Nataliia Skrypka, Executive Director of the National Assembly for Persons with Disabilities, discusses research conducted in Ukraine – with support from the International Foundation for Electoral Systems – about barriers persons with disabilities encounter while voting. Skrypka also discusses how persons with disabilities feel about participating in the electoral process and why inclusion is important for Ukraine’s democracy.
Nataliia Skrypka: (speaking Ukrainian) The National Assembly for Persons with Disabilities is an all-Ukrainian non-governmental organization (NGO) with 118 NGO members representing people living with different types of disabilities, represents the whole territory of Ukraine and is present in all regions. The main task of our organization is representing the interests and protecting the rights of people with disabilities in all spheres and at all levels of authority.
This year, the National Assembly for Persons with Disabilities, with support of the International Foundation for Electoral Systems and together with the Central Election Commission, conducted very interesting research in Ukraine on the possibility of fulfilling the right to vote by persons with disabilities. It is interesting that we were able to interview hundreds of people in different regions of Ukraine in both big cities and small towns regarding the barriers they face during their desire to vote, meaning participation in elections.

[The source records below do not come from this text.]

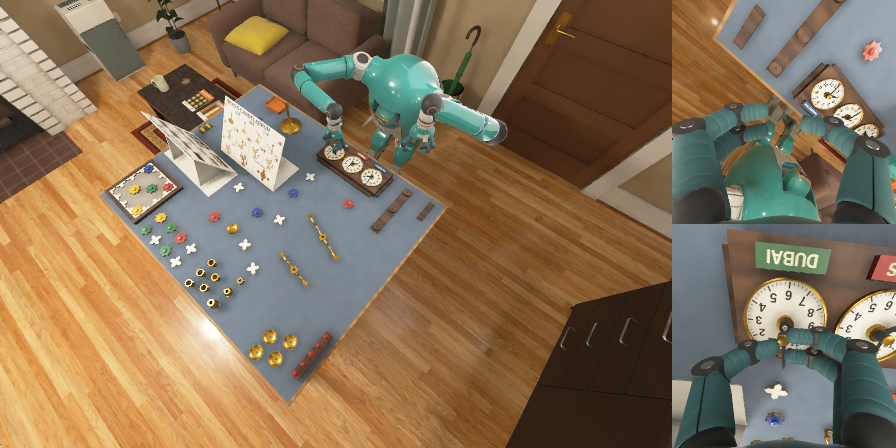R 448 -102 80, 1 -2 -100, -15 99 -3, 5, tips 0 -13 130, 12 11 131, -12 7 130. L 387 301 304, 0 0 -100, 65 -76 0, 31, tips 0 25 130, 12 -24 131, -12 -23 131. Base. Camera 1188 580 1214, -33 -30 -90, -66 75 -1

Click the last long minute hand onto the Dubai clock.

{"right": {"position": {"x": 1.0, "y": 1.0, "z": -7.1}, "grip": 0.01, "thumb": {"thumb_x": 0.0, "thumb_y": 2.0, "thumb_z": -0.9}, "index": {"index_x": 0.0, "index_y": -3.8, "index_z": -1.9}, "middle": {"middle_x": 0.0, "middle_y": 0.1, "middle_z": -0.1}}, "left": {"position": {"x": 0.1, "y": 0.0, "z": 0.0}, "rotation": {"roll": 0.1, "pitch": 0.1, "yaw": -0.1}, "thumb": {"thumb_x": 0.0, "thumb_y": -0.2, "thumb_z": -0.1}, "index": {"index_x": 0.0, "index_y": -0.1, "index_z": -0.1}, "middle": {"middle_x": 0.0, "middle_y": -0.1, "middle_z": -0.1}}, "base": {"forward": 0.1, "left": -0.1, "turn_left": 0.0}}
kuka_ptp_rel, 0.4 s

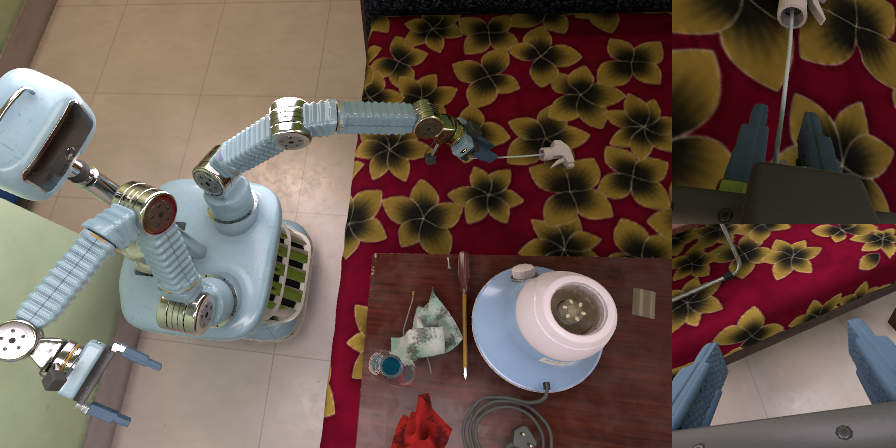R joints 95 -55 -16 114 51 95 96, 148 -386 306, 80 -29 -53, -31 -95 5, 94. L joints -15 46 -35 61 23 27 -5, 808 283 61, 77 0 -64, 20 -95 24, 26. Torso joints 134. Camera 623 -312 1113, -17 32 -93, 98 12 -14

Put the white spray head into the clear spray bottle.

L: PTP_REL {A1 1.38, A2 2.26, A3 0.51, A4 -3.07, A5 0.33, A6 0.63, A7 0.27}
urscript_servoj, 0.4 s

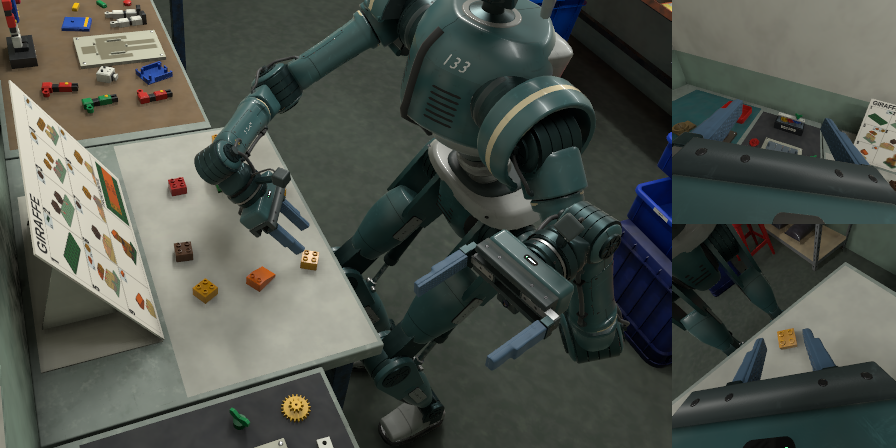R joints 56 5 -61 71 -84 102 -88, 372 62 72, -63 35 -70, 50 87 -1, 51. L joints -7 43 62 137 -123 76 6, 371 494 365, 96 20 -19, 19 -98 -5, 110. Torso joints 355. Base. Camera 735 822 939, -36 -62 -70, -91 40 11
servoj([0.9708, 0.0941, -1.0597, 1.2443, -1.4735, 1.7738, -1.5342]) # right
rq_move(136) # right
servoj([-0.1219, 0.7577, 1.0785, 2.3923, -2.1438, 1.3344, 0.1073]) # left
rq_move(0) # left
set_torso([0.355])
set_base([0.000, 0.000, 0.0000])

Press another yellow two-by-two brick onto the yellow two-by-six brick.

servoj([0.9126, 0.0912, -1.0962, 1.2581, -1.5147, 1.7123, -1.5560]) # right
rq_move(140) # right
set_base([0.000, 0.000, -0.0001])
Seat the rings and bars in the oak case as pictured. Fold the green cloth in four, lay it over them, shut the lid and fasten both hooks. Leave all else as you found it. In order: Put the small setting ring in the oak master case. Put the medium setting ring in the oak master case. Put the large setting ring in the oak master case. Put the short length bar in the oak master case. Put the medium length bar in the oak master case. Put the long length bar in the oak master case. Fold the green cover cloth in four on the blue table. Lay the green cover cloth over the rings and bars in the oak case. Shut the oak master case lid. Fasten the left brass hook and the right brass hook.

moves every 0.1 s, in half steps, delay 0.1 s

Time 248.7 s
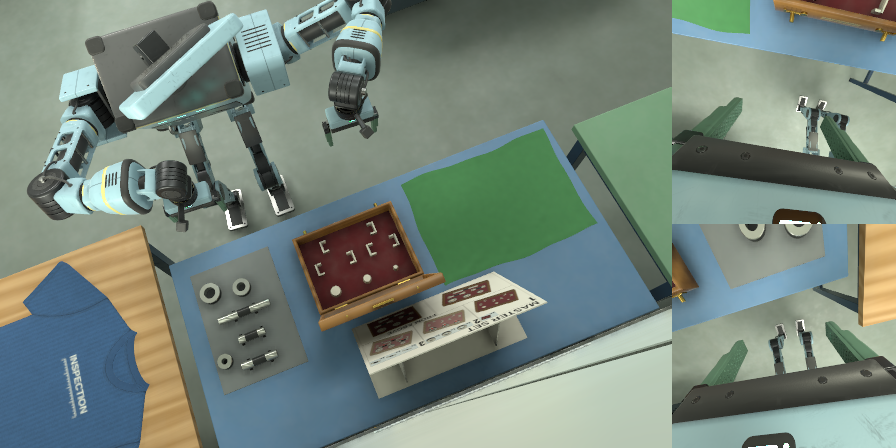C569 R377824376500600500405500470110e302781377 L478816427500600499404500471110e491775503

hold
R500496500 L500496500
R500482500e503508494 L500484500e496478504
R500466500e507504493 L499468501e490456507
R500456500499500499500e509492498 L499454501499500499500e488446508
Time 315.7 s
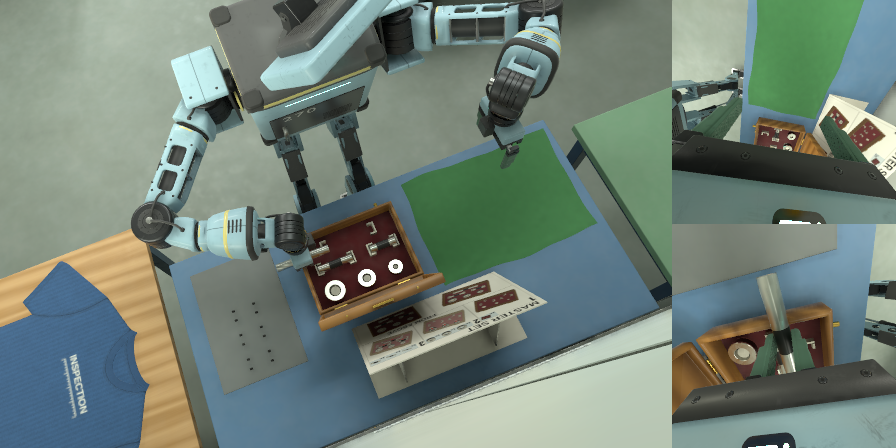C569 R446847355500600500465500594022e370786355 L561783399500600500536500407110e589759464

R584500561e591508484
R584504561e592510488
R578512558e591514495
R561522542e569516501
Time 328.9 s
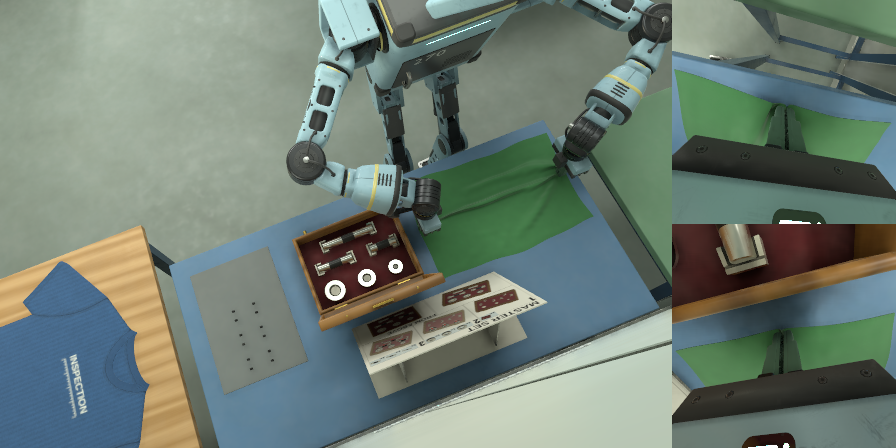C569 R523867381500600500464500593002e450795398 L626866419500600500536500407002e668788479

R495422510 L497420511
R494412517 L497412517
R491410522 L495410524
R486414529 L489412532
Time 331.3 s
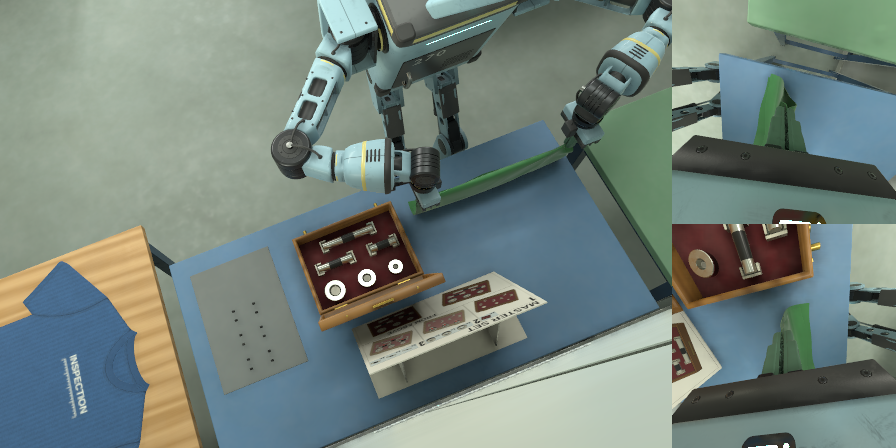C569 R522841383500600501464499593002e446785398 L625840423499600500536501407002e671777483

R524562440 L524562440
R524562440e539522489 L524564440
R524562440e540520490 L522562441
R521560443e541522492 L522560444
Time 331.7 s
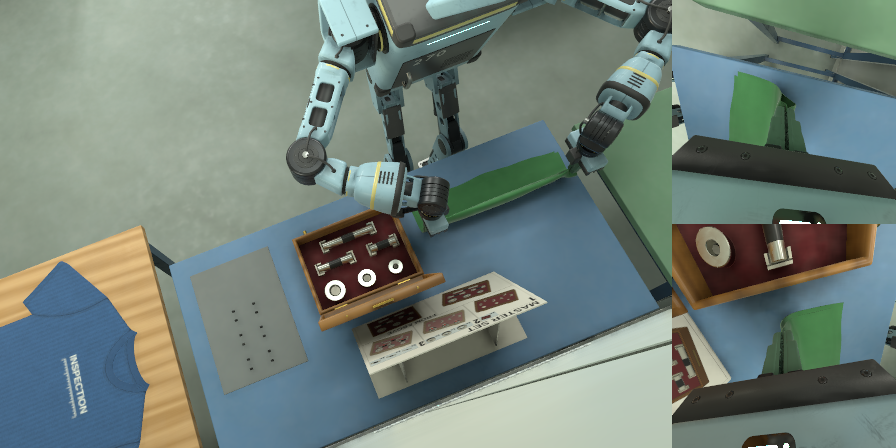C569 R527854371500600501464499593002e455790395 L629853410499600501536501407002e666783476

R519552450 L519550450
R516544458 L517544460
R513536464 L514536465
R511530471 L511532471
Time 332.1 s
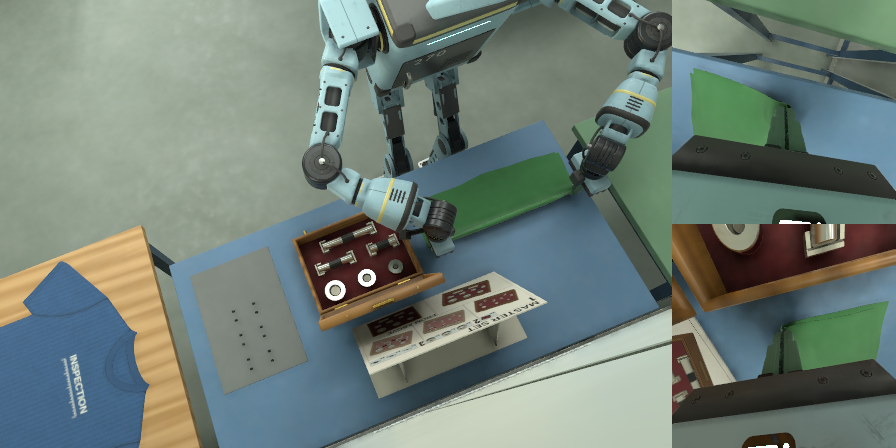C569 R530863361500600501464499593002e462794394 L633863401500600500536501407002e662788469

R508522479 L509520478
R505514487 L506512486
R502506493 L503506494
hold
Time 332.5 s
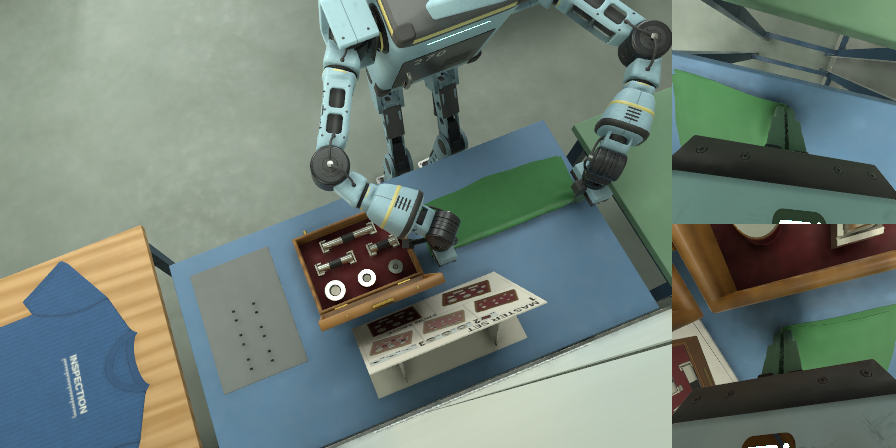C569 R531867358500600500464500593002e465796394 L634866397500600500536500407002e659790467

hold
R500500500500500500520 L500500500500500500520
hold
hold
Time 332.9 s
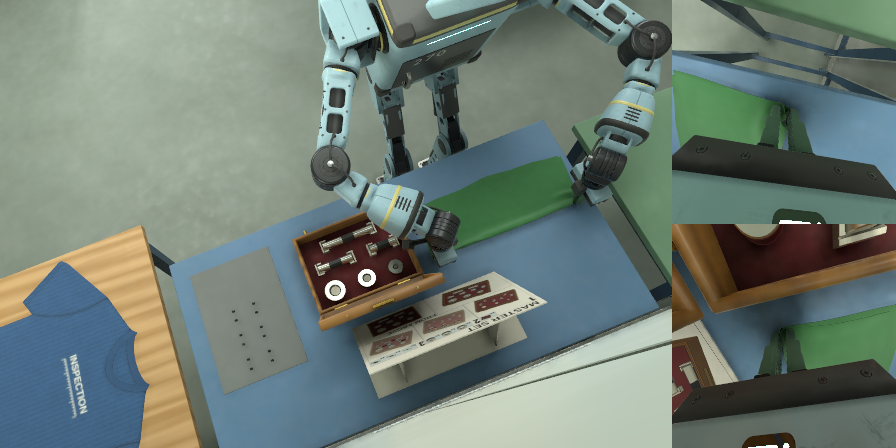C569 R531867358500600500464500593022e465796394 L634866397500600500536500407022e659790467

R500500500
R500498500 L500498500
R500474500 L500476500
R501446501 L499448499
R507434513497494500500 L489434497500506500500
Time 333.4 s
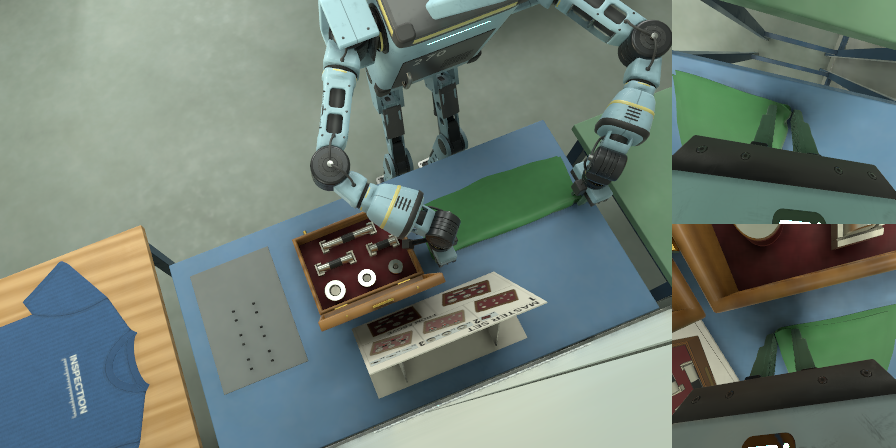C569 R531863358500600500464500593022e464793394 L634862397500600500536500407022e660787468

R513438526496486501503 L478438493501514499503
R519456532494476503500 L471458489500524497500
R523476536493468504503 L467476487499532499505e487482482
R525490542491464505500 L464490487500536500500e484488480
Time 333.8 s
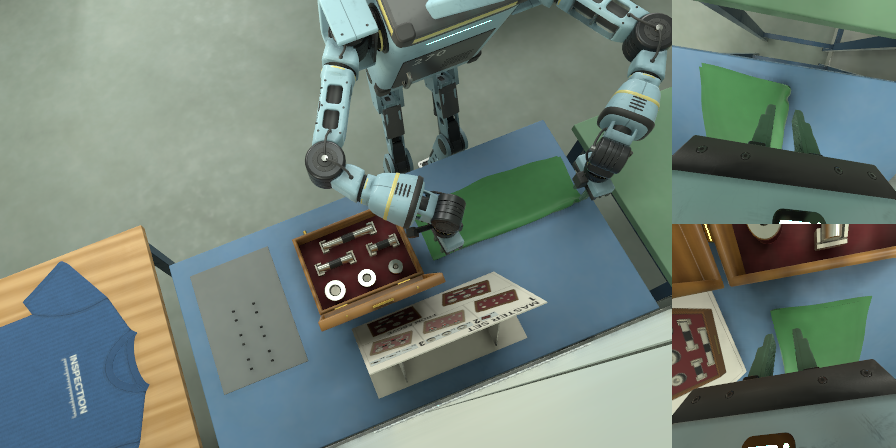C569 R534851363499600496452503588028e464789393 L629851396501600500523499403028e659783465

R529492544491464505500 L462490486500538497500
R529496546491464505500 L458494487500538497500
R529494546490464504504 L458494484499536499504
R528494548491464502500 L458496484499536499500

The biggest barriers persons with disabilities face in most cases are physical barriers, the absence of architecturally accessible polling stations. Inaccessible voting procedures, especially people who are blind or have low vision, are facing such barriers.
At the same time, when we interviewed people with disabilities, we also interviewed officials who had experience working at the polling station. We asked what they think about the presence of barriers for people with disabilities during the election process. It is interesting that the majority of them believed the election process is fully accessible, since there is a possibility of mobile voting at home or at the hospital.
People with disabilities do not consider voting at home as an adaptive mechanism, as the majority of them wish to be together with their families and friends during the election process, because the majority of respondents mentioned that participating in the election process is like a festival for them and it is important for them to be together with other colleagues, friends and family.
Ukraine is now going through hard times. There are military actions going on in Ukraine. The majority of attention from the public is drawn to these events in particular; these, of course, are very important events. During the survey, we face many very frank answers and understanding that participation in elections of every citizen is of crucial importance. Thus, there is an understanding among people, including people with disabilities, even with severe forms of disabilities, that their vote has some value. That their vote is as important as others. That every one of us may at least bring some changes to this country.